The Physics of Ant ManArtwork by the very talented Rodolfo Reyes via the Poster Posse

1 THE SCIENCE OF SMALL

Shrinking ourselves down to the size of an ant has long been a popular theme in science fiction. Movies such as Honey I Shrunk the Kids, Innerspace, Fantastic Voyage, The Incredible Shrinking Woman, and many more have depicted shrinking in various forms or another, all culminating in the same result; I was big, now I’m small. But how realistic is this? Have these movies portrayed the science of small correctly, or are there scientific issues far beyond what is portrayed on the silver screen?

To address these questions and more, we will take a look at the 2015 release of Marvel’s Ant-Man and the modern physical laws that come into play in the movie.
Ant-Man’s primary premise for shrinking is quite sound on the surface; find a way to bring your atoms closer together and your overall structure will decrease while remaining structurally sound. Imagine I make a giant cube out of inflated balloons, like the size of a building. Then, all at once, I let out two-thirds of the air inside of those balloons, decreasing their radius. Now, the cube is much smaller than the giant cube I once had (roughly 29% of the original size if you do the math).

This is the mechanism they use to shrink one Mr. Scott Lange to the size of an ant. But how do they do it? How do they deflate his atom-balloons to bring him down to the size of an ant? Well, there are two popular theories taken straight from the pages of the original comic books of the 1950’s and 60’s. While they seem to provide no deep scientific insight in the comics, we have enough knowledge of particle physics that it might just be possible to cobble together a realistic scientific process from the information given.

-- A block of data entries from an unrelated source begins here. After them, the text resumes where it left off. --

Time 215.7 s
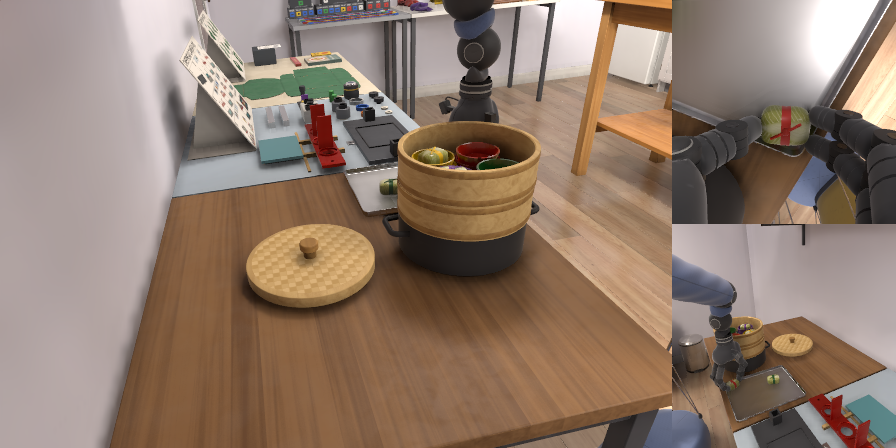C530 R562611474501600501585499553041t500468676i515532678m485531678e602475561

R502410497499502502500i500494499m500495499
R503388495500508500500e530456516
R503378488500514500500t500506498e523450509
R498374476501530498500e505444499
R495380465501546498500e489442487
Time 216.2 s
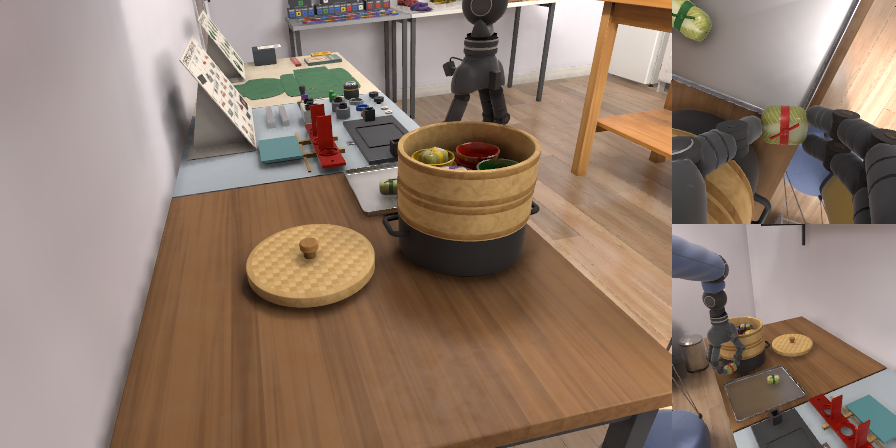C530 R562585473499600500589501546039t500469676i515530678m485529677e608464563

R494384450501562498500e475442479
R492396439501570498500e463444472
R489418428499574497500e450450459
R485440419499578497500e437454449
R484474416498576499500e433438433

2 THEORY 1: THE PYM PARTICLE

By far, the Pym Particle is the most widely used mechanism in the comic book, even making it into the movie, as the inventor Hank Pym’s greatest achievement. It is the prime mechanism that nearly gets our protagonist washed down the bathtub drain.

So what is this particle made of?

Dr. Pym spends the entire movie extolling on the dangers of the particle, and how he will never let it’s secret be known, but I bet some basic physical principles can help us figure it out. In the Pym Particle theory the method by which we shrink our hero down can be explained with something known as the “Conservation of Angular Momentum.”

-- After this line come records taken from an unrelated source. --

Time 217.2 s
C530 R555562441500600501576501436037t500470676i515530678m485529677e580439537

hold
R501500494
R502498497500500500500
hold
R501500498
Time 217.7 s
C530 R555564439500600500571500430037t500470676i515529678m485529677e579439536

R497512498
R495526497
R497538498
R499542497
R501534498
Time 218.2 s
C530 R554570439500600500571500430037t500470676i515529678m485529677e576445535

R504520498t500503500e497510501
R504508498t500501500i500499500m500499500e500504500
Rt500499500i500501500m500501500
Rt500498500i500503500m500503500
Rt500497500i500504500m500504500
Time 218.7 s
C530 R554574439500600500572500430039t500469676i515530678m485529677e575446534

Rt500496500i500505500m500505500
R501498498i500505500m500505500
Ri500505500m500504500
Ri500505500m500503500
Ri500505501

This foundational law of physics basically states that any particle with an angular momentum (like an electron buzzing around a nucleus in a cloud) must always be the product of two quantities, the moment of inertia of the atom as a whole multiplied by the angular velocity of the electron buzzing around its orbital.

What does this have to do with making Scott shrink?

Think of it this way, if we can find a way to make the electrons heavier, (current mass of .511 MeV), then the conservation law says that the electron will have to move in closer to the nucleus to conserve its angular momentum.

Simple analogy; a skinny track runner can easily run at a constant velocity around a large track, while a heavier set fellow who has more weight to carry will need a much smaller track around the same course in order to have the same constant velocity. Terrible analogy, I know, but the idea is similar, and I’m a scientist not a storyteller.

So, how do we make our electrons gain weight without altering any other properties that they have? Well, in the world of particle physics there is a lovely little lepton that fits our profile exactly: The Muon.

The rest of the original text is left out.